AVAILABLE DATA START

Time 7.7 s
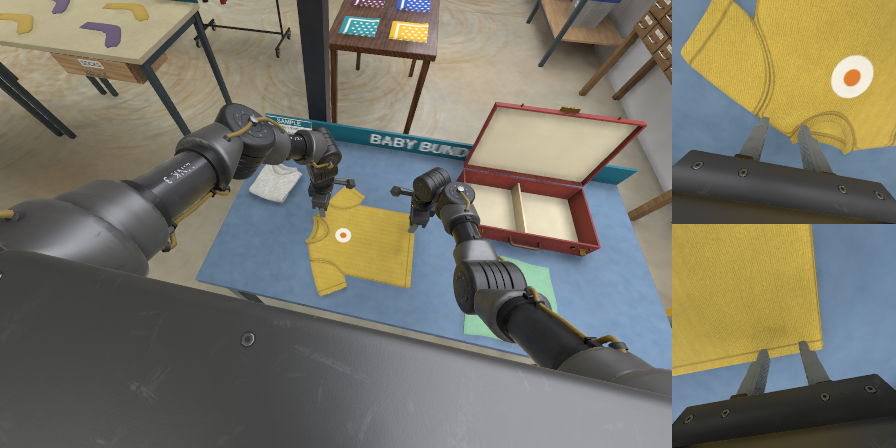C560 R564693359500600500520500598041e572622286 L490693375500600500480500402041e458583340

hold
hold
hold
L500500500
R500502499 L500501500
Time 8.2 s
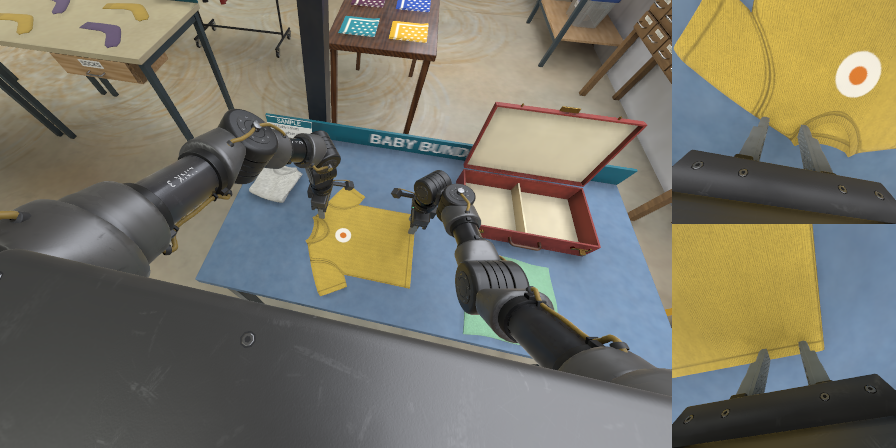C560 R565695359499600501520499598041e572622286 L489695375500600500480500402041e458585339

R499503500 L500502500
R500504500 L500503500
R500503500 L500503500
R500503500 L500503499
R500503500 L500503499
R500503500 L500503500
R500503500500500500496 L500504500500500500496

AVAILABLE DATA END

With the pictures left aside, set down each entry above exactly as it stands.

Time 7.7 s
C560 R564693359500600500520500598041e572622286 L490693375500600500480500402041e458583340

hold
hold
hold
L500500500
R500502499 L500501500
Time 8.2 s
C560 R565695359499600501520499598041e572622286 L489695375500600500480500402041e458585339

R499503500 L500502500
R500504500 L500503500
R500503500 L500503500
R500503500 L500503499
R500503500 L500503499
R500503500 L500503500
R500503500500500500496 L500504500500500500496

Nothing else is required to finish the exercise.